Recommendation: HM Treasury should write to the Committee by October 2019 with details of how it ensures that the money raised from land disposals, which is a once-only opportunity to generate proceeds, is reinvested and not being used to fund short-term day-to-day spending across government.

7.Gaps at all levels in the government’s data on what it is achieving against the disposals targets means there is an unacceptable lack of transparency in how it is performing. We are concerned that the Department’s continued use of loose definitions have inflated the programme’s performance, and that the Department also took a similar approach to meet its target under the 2011–2015 programme. For example, the Department’s definition of what constitutes “a home” includes care homes, with little rationale for doing so. Similarly, the Department does not outline what type of housing is included under the definition of “affordable homes”. Without fully defining these terms, there is a danger that less attention is being paid to the types of affordable homes delivered under the programme, such as social rent and shared ownership. The Department has provided limited transparency over the programme’s performance by only publishing one Annual Report since 2017. It asserts that this delay in publication is due to the high level of ministerial turnover; however we will not accept this as a reason for limiting transparency and public scrutiny. The Department has now committed to publishing the programme data, specifically information on the number of sites disposed and homes that are built, as a formal statistical release at regular intervals. But it has not yet committed to publishing an Annual Report on the programme’s progress, which we previously recommended in 2015. The Cabinet Office publishes annual reports on the progress towards its £5 billion target, but it does not analyse this data at a programme level to determine if the same buyers are purchasing land or what the land is subsequently used for. It also fails to include any explanation as to why 176 sites were sold for £1, with the Department having been responsible for 160 of these.
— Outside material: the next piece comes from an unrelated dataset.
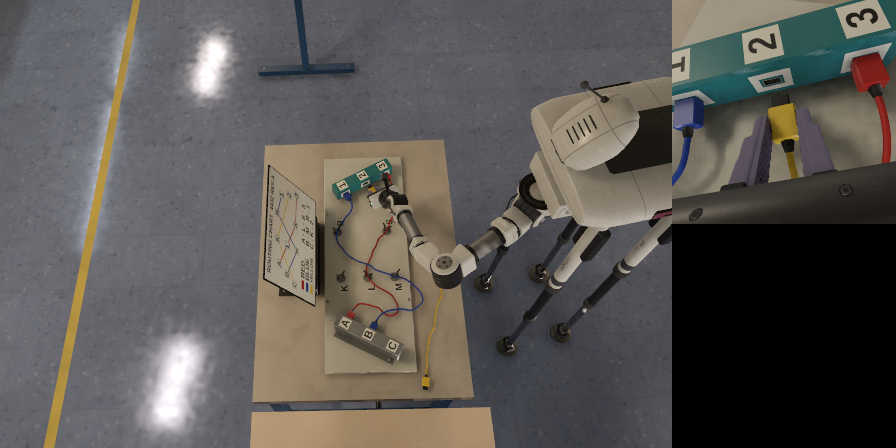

Recommendation: The Ministry for Housing, Communities and Local Government should better define and justify what it means by terms such as ‘homes’ and ‘new affordable homes’.

The Ministry for Housing, Communities and Local Government should fulfil its duty by reporting regularly to Parliament on performance, including an annual progress update and regular data releases throughout the year—quarterly or half-yearly. These updates should include the number and type of housing delivered against each definition—such as affordable homes—and the proceeds from land sales.

The Cabinet Office should maintain the frequency of its reporting and include information on land purchasers, and an explanation where sites have been sold for a £1 or less.